MANILA, Philippines – We millennials and our wanderlust have long been the subject of much flak.
We've heard it all before. How we, in general, prioritize the here-and-now instead of planting seeds for the future. How we look far off into the distance, dreaming of adventure, because of our discontent for the responsibilities we can’t wait to get away from.
Our travel has become the symbol of this much-maligned millennial flight response. It is the goblet holding the malaise, entitlement, and escapism of today. It’s not so surprising how it has become the go-to example of older generations in pointing out how the young put ephemeral delights over actual “adulting.”
YOLO, The ME Generation, Narcissists.
But millennials are also known to be a socially conscious bunch (sensitive “snowflakes” even — there’s no pleasing anyone is there?). Self-awareness grounds us. We know of what privilege entails; we know of systemic prejudices and discrimination; and what we don’t know of, we try to learn about.
Us being awake to these various realities leads us to dream. We dream of purpose, of not just being cogs in the system. It is this purpose that we imbue into travel to elevate it.
Enter social tourism
Social tourism has been in existence for quite some time now, but the whole movement has just started taking off —at least locally—more recently.
Social tourism, by definition, is a form of tourism that brings travelers to local communities with the goal of not only gaining pleasure from the experience but also contributing to the places they’re visiting.

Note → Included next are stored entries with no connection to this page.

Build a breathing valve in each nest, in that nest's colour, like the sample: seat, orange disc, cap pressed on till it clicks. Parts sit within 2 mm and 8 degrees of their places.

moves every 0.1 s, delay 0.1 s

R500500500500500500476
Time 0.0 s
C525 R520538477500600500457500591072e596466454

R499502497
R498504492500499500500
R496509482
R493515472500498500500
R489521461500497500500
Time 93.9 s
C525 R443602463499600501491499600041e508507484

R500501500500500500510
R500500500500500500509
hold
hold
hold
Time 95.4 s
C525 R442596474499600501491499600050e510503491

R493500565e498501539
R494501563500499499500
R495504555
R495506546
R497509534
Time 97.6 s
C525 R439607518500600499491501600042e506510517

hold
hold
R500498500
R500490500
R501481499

This help can come in the form of volunteer work, such as planting with locals or house-building; skills sharing, via the learning sessions between communities and its visitors; donations, through whatever the tourists bring; and/or income generation, as many social tourism organizations allot part of their tour fees for their partner community.
This immersion is as much as a helping hand as it is an authentic experience.
So why does social tourism resonate with millennials?
Millennials embrace being known as the travel generation. In a 2016 report, AirBnB predicted that by the year 2025, millennials would comprise 75% of all travelers.
The same study also showed that amongst those interviewed, more than 70% of respondents identified travel as being an essential component of their being. And it shows – the average millennial takes approximately three or four trips a year.
But as these numbers increase, the consumer landscape and their preferences also change.
More and more are craving a deeper authenticity rather than trips that bring back mere souvenirs or photographs. Millennials choose to experience and learn about their destinations by getting close to the locale as possible. And this means getting more personal, going off-script, and not visiting worn-and-torn tourist spots.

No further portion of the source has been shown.